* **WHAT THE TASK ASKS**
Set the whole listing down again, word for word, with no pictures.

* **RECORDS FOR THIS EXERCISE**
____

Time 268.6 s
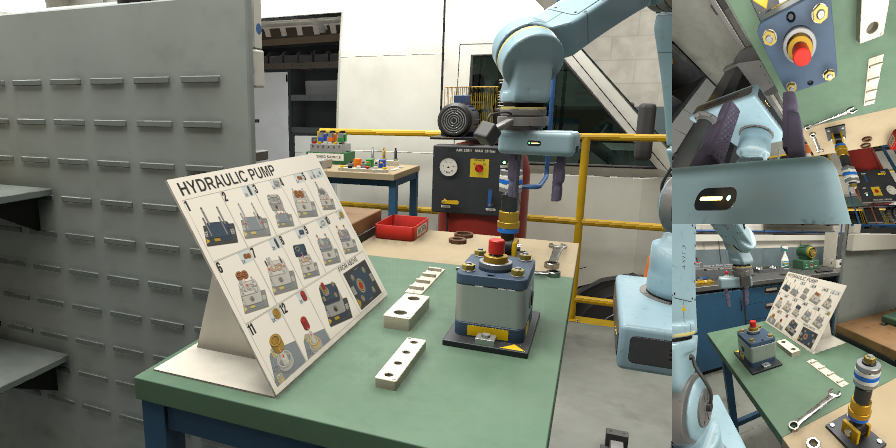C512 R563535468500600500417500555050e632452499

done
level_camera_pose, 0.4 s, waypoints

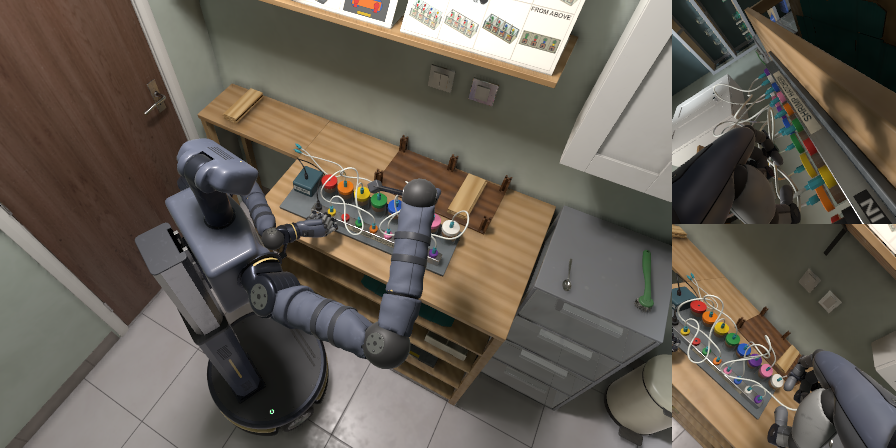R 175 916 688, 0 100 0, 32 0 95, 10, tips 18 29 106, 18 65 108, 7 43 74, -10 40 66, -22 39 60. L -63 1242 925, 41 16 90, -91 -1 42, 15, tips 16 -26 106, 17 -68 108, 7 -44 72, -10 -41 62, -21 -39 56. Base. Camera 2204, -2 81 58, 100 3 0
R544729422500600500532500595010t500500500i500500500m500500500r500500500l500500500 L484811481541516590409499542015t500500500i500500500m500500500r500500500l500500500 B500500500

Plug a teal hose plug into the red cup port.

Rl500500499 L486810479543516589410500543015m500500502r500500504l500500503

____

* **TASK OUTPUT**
Time 268.6 s
C512 R563535468500600500417500555050e632452499

done
level_camera_pose, 0.4 s, waypoints

R 175 916 688, 0 100 0, 32 0 95, 10, tips 18 29 106, 18 65 108, 7 43 74, -10 40 66, -22 39 60. L -63 1242 925, 41 16 90, -91 -1 42, 15, tips 16 -26 106, 17 -68 108, 7 -44 72, -10 -41 62, -21 -39 56. Base. Camera 2204, -2 81 58, 100 3 0
R544729422500600500532500595010t500500500i500500500m500500500r500500500l500500500 L484811481541516590409499542015t500500500i500500500m500500500r500500500l500500500 B500500500

Plug a teal hose plug into the red cup port.

Rl500500499 L486810479543516589410500543015m500500502r500500504l500500503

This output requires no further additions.